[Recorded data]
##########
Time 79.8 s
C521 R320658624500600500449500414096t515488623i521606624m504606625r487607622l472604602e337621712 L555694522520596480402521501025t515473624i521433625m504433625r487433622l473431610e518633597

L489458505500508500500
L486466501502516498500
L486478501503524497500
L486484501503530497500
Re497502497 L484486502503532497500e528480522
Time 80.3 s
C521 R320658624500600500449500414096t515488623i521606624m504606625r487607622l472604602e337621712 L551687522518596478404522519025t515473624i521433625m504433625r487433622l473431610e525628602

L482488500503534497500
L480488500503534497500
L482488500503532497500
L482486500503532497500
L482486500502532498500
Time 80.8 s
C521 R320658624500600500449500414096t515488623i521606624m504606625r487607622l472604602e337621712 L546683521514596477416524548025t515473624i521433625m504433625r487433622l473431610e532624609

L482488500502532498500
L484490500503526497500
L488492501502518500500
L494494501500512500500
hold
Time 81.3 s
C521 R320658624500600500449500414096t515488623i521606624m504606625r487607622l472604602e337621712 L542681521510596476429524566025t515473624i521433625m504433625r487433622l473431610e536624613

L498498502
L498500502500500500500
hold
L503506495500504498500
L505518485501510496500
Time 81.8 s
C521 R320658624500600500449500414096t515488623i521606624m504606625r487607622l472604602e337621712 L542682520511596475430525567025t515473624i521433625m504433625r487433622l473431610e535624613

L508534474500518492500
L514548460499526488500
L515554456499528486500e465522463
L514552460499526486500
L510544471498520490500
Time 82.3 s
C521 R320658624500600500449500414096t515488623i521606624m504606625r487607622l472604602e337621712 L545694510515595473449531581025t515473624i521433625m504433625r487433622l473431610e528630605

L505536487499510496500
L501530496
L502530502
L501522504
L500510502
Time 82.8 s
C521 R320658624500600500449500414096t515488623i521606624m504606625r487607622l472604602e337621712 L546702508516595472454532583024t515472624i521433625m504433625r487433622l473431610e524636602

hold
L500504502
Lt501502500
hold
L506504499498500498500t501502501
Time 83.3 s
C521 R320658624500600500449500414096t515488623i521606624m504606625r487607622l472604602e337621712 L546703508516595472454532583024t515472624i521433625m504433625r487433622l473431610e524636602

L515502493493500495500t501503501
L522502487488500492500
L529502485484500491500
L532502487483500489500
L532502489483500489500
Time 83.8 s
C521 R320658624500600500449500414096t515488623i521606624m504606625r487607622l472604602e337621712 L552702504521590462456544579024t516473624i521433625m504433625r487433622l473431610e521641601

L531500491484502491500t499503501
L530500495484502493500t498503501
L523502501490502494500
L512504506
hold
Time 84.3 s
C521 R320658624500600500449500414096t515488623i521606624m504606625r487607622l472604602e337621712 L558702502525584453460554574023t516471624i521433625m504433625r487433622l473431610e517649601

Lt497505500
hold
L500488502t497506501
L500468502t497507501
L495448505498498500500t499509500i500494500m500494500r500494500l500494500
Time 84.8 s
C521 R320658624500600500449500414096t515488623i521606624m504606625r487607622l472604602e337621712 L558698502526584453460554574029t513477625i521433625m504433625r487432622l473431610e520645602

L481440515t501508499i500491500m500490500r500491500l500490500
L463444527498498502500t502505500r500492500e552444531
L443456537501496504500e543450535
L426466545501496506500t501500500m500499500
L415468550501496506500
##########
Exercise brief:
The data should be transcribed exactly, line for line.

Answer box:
Time 79.8 s
C521 R320658624500600500449500414096t515488623i521606624m504606625r487607622l472604602e337621712 L555694522520596480402521501025t515473624i521433625m504433625r487433622l473431610e518633597

L489458505500508500500
L486466501502516498500
L486478501503524497500
L486484501503530497500
Re497502497 L484486502503532497500e528480522
Time 80.3 s
C521 R320658624500600500449500414096t515488623i521606624m504606625r487607622l472604602e337621712 L551687522518596478404522519025t515473624i521433625m504433625r487433622l473431610e525628602

L482488500503534497500
L480488500503534497500
L482488500503532497500
L482486500503532497500
L482486500502532498500
Time 80.8 s
C521 R320658624500600500449500414096t515488623i521606624m504606625r487607622l472604602e337621712 L546683521514596477416524548025t515473624i521433625m504433625r487433622l473431610e532624609

L482488500502532498500
L484490500503526497500
L488492501502518500500
L494494501500512500500
hold
Time 81.3 s
C521 R320658624500600500449500414096t515488623i521606624m504606625r487607622l472604602e337621712 L542681521510596476429524566025t515473624i521433625m504433625r487433622l473431610e536624613

L498498502
L498500502500500500500
hold
L503506495500504498500
L505518485501510496500
Time 81.8 s
C521 R320658624500600500449500414096t515488623i521606624m504606625r487607622l472604602e337621712 L542682520511596475430525567025t515473624i521433625m504433625r487433622l473431610e535624613

L508534474500518492500
L514548460499526488500
L515554456499528486500e465522463
L514552460499526486500
L510544471498520490500
Time 82.3 s
C521 R320658624500600500449500414096t515488623i521606624m504606625r487607622l472604602e337621712 L545694510515595473449531581025t515473624i521433625m504433625r487433622l473431610e528630605

L505536487499510496500
L501530496
L502530502
L501522504
L500510502
Time 82.8 s
C521 R320658624500600500449500414096t515488623i521606624m504606625r487607622l472604602e337621712 L546702508516595472454532583024t515472624i521433625m504433625r487433622l473431610e524636602

hold
L500504502
Lt501502500
hold
L506504499498500498500t501502501
Time 83.3 s
C521 R320658624500600500449500414096t515488623i521606624m504606625r487607622l472604602e337621712 L546703508516595472454532583024t515472624i521433625m504433625r487433622l473431610e524636602

L515502493493500495500t501503501
L522502487488500492500
L529502485484500491500
L532502487483500489500
L532502489483500489500
Time 83.8 s
C521 R320658624500600500449500414096t515488623i521606624m504606625r487607622l472604602e337621712 L552702504521590462456544579024t516473624i521433625m504433625r487433622l473431610e521641601

L531500491484502491500t499503501
L530500495484502493500t498503501
L523502501490502494500
L512504506
hold
Time 84.3 s
C521 R320658624500600500449500414096t515488623i521606624m504606625r487607622l472604602e337621712 L558702502525584453460554574023t516471624i521433625m504433625r487433622l473431610e517649601

Lt497505500
hold
L500488502t497506501
L500468502t497507501
L495448505498498500500t499509500i500494500m500494500r500494500l500494500
Time 84.8 s
C521 R320658624500600500449500414096t515488623i521606624m504606625r487607622l472604602e337621712 L558698502526584453460554574029t513477625i521433625m504433625r487432622l473431610e520645602

L481440515t501508499i500491500m500490500r500491500l500490500
L463444527498498502500t502505500r500492500e552444531
L443456537501496504500e543450535
L426466545501496506500t501500500m500499500
L415468550501496506500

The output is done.